Article Preview
TopThe majority of research works having addressed the document warehousing issues have tackled the modeling and OLAPing of documents. We classify the contributions of the literature into two main categories: i) Works using/extending the Multidimensional Model (MD), and ii) Works suggesting specific model.

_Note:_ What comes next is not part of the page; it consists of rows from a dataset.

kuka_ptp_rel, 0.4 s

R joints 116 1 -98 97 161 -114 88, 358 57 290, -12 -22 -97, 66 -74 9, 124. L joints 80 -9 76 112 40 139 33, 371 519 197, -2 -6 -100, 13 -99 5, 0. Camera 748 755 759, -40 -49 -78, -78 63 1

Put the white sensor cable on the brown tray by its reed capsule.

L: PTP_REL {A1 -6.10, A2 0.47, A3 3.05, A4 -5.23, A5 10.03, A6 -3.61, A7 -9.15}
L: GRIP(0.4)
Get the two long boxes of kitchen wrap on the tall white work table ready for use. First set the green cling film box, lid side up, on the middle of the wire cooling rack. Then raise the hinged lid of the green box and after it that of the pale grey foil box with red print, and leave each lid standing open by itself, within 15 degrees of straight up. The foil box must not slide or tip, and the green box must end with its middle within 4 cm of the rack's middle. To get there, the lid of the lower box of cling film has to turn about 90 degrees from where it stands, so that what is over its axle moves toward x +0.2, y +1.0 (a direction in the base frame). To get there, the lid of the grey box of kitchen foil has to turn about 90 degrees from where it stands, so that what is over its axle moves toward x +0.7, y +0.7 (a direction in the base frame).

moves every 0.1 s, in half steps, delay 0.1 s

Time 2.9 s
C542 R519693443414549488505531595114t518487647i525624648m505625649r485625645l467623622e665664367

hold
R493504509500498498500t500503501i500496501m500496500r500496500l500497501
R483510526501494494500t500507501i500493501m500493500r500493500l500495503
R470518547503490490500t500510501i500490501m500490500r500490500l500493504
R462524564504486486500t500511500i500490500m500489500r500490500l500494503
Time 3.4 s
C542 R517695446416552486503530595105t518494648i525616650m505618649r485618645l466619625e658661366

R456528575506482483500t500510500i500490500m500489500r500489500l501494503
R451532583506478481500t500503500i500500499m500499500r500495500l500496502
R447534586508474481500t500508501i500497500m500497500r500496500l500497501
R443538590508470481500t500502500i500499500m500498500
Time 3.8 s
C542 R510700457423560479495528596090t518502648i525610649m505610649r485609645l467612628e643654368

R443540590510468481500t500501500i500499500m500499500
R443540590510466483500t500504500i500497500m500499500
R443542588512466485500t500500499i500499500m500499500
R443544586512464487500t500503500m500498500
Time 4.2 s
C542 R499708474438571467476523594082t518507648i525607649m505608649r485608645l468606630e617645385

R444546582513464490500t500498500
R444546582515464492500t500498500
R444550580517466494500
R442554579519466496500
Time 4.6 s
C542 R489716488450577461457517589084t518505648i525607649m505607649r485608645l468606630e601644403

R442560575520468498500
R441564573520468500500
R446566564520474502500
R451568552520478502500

The first category of works has adapted the conventional MD model initially suggested for numeric DWs; as examples we can cite the works of (Golfarelli, Maio, & Rizzi, 1998), (Kimball & Ross, 2003), (Inmon, 2005), and (Azabou, Khrouf, Feki, Soulé-Dupuy, & Vallès, 2017). Furthermore, in this category some authors have created data warehousing model, especially XML model, by processing XML raw documents into a specified data warehouse repository; such as (Rusu, Rahayu, & Taniar, 2004), (Rusu, Rahayu, & Taniar, 2005). Some other authors have enriched the conventional MD model with extensions specific to textual modeling and processing (Jin, Han, Cao, Luo, Ding, & Lin, 2010) and (Liu, Zhou, Pan, Qian, Cai, & Lian, 2009) for data-centric documents, whereas others like (Lin, Ding, Han, Zhu, & Zhao, 2008) extend the MD model for elaborating document-centric documents warehouses.